確かにこのまま渡航が始まるには先程の立会人を名乗る者達の説明だけでは大雑把過ぎる。

そもそもこの立会人の2人が本当に依頼主の立会人かも証明されてはいなかった。

 

立会人は慌てる素振りも見せずに振り返る。

 

「今回の渡航は至ってシンプルですので船で移動中にお話しようと思っておりましたが、あなたの言い分も理解できます。ですので少しだけここで共有しておきましょう」

 

立会人は船が被っていたシートを畳みながら続ける。

 

「今回の目的は禁忌の島の中央にあるとされる工場らしき建物の調査です。付近の沿岸に船を停めてすぐの場所ですので工程も10日程度を想定しています。船は2隻ありますので、サッドニール班とリドリィ班に分かれて乗船して頂きます」

 

立会人の話からするとここに停泊している2隻ともレディー・ミズイの持ち物だったようだ。これで定員割れを気にする必要はなくなったが、今の時代で船を数隻でも用意できるレディー・ミズイの財力は計り知れないものがあった。

 

「この新しい港町だけで2隻も保有しているなんてレディー・ミズイは随分お金持ちなんだな」

 

誰もが思っていることをリドリィが口にする。

 

「我々は旅程の立会だけ任されておりますので雇い主様の事は存じておりませんが、レディー・ミズイは都市連合に新設された科学統制機関の顧問をされております」

 

「なるほど。ということはこれは国家機関からのオーダーというわけか」

 

科学統制機関という組織名はルイ達も少し耳にしたことがあった。科学の衰退により人類存亡の危機が目の前に近づいてきたことで、食糧問題等数々の課題を打開するために都市連合が数年前に設立した機関だ。ここで全世界の科学力を結集し、人類社会の復興と発展を目論んでいるようだ。

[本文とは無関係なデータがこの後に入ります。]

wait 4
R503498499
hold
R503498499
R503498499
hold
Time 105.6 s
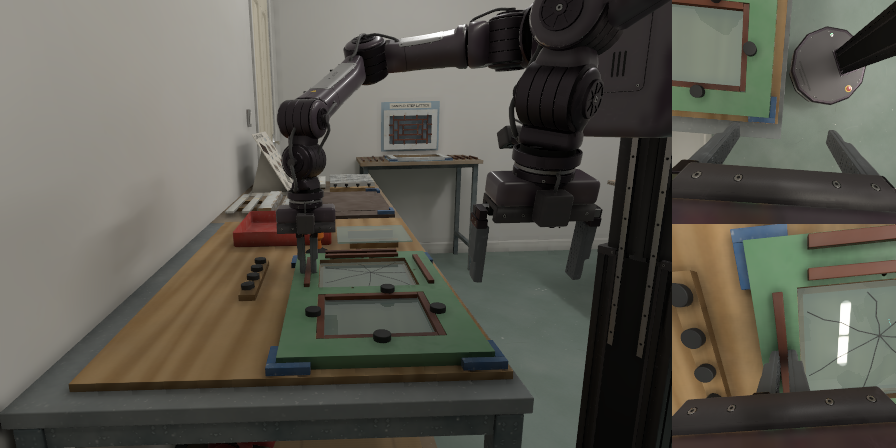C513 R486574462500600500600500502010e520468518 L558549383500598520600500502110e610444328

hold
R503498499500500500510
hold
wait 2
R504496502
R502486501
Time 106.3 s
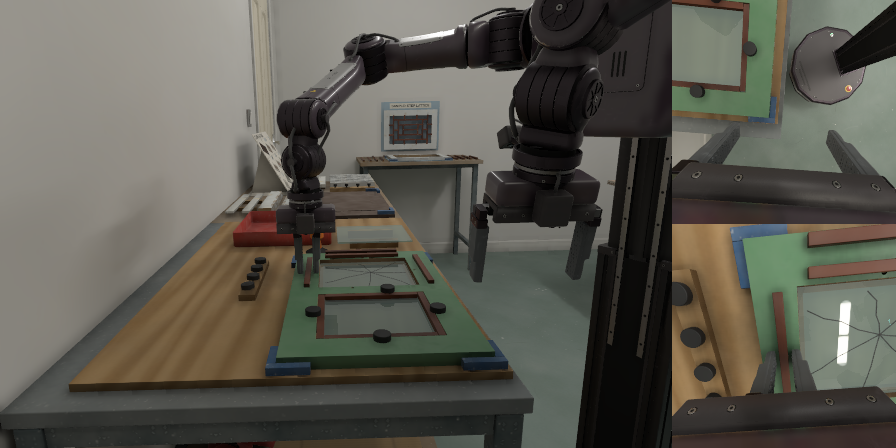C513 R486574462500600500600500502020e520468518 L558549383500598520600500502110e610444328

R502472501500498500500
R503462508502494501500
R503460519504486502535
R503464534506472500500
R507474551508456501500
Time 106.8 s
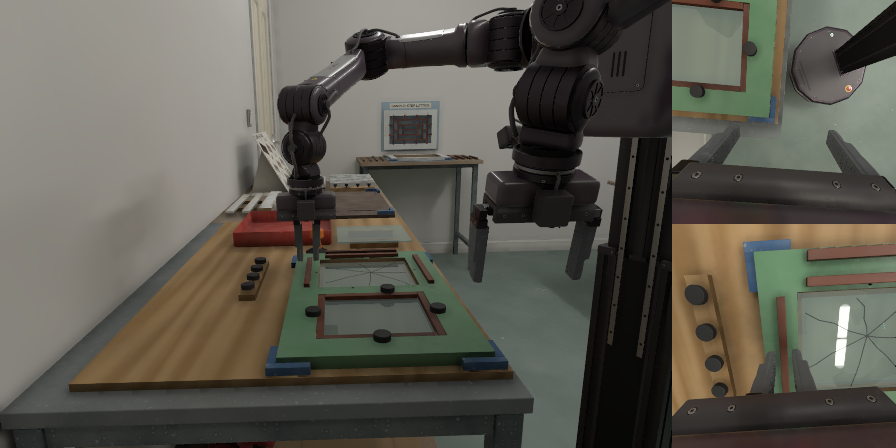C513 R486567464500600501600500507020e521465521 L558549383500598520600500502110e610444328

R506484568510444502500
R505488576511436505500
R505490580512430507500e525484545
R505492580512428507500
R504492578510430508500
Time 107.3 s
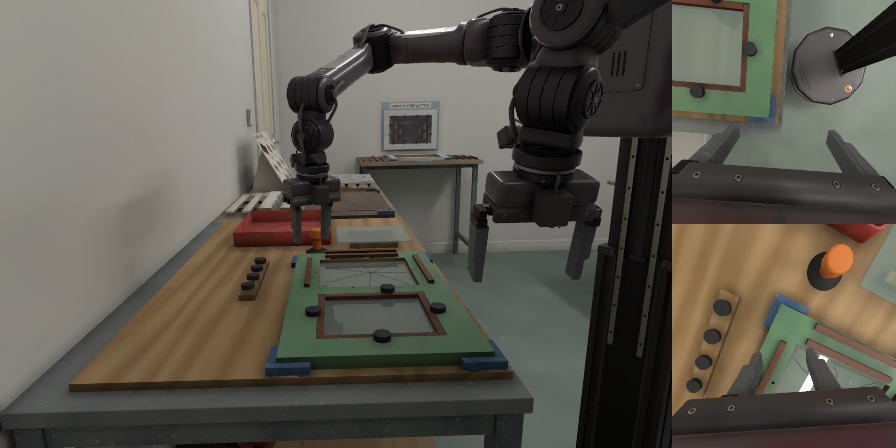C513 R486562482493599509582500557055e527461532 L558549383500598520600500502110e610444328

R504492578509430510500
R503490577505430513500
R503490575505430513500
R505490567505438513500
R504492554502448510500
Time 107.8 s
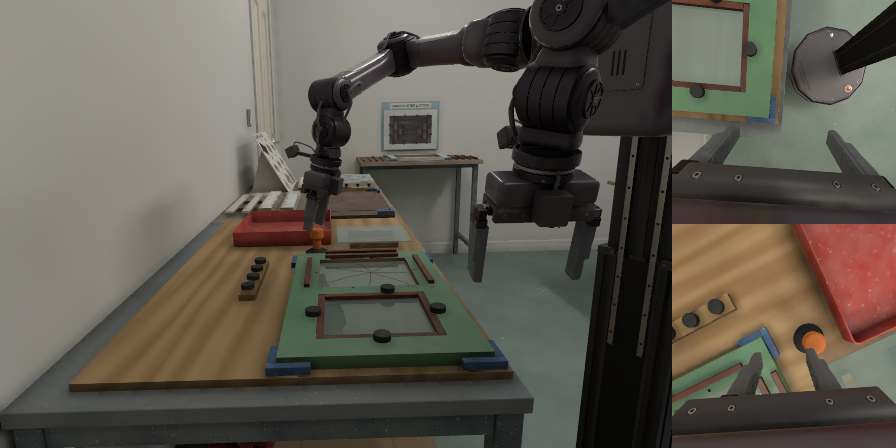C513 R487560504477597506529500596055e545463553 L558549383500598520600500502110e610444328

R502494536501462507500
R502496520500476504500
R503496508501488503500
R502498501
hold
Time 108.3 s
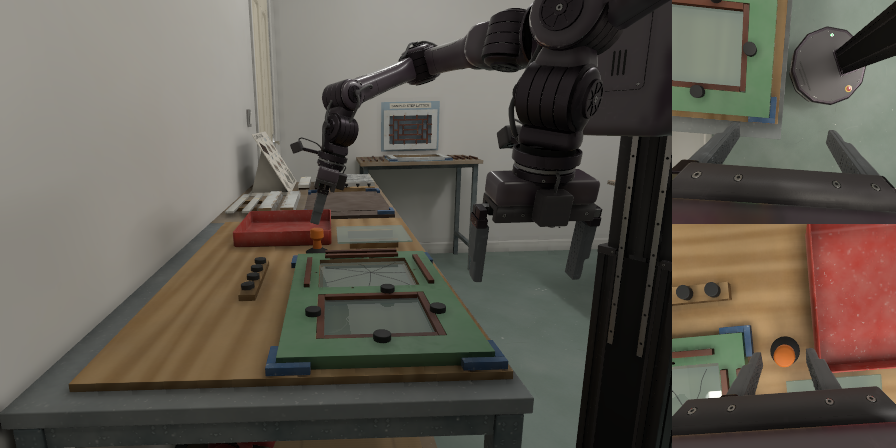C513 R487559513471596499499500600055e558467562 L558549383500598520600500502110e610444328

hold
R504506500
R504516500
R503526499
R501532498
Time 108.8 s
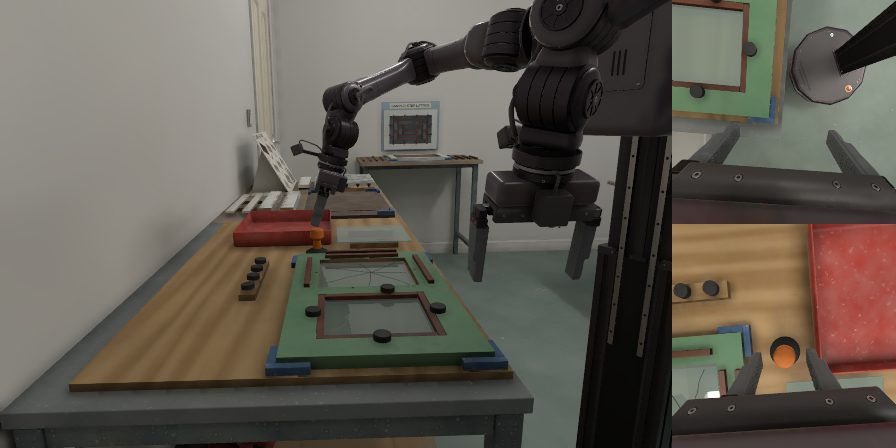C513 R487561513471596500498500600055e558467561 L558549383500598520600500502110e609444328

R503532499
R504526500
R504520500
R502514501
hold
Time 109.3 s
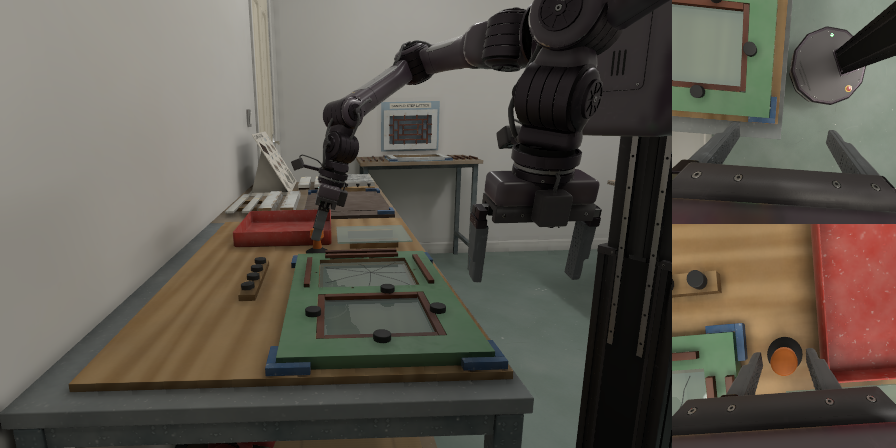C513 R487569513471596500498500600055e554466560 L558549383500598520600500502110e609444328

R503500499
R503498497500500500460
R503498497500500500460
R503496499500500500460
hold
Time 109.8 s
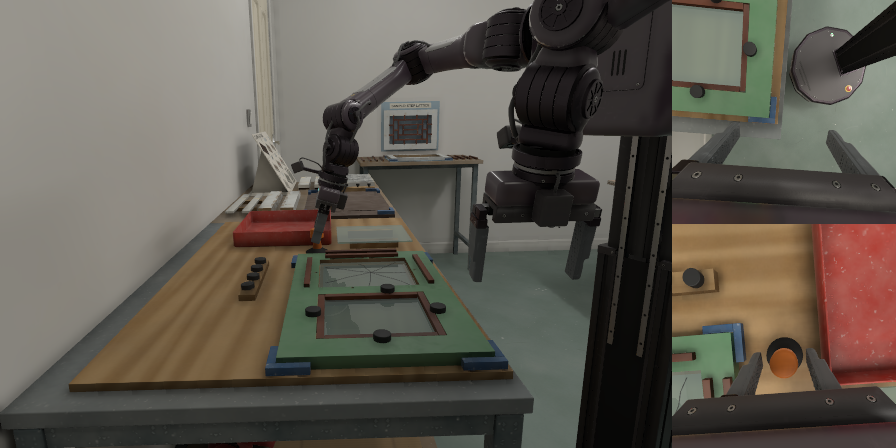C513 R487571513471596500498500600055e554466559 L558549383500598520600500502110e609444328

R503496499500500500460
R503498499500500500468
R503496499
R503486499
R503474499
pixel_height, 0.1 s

ただ、純粋に科学を追求しているマシニストと違い、国家として科学力を軍事面でも利用しようとしている傾向もあり、テックハンター協会も完全に信頼してはいなかった。

 

リドリィもある程度予想していたのか驚く様子は見せなかった。そしてこの立会人の説明に矛盾点がなく、ある程度依頼主に信頼がおけると判断したようだ。

 

「後は前金は別として、持ち帰った設計図と報酬金の交換場所だな。大金だからハウラーメイズ都市にあるロード・オラクルのノーブルハウスとかか?」

 

リドリィがこの質問をした理由は2つあった。1つは単純にどこで交換するのか単純に疑問だった事と、2つ目は設計図を持ち帰らせておいて、報酬を払わずに消されないか懸念があったからだ。今回は国家機関からの依頼ということである程度信頼は出来たが、新設の科学統制機関やレディー・ミズイのことなど知らない事が多い。そのため然るべき場所で報酬の受け渡しがされるのか、懸念をある程度解消したかったのだ。

 

「我々は任務終了後にこの港町にお連れすることまでしか聞かされておりません」

 

「なんだと?それじゃあこの辺鄙な港町までレディー・ミズイって奴が直接支払いに来るのか?」

 

「我々はお答え出来ません」

 

「説明不十分で話にならないな。契約は初めてか?このままだと履行出来ない」

 

「既に計画は進行中ですし契約は成立している認識です。最早あなた方のキャンセルは効きません」

 

「ああ?」

 

その場の空気が瞬時に冷たくなる。頭の片隅で考慮していた懸念が高まったのだ。

立会人が報酬受け渡しを明確に説明出来ないことは『受け渡しまでは想定していないから』、つまり、報酬を支払うつもりはない、そう捉えてもおかしくないのだ。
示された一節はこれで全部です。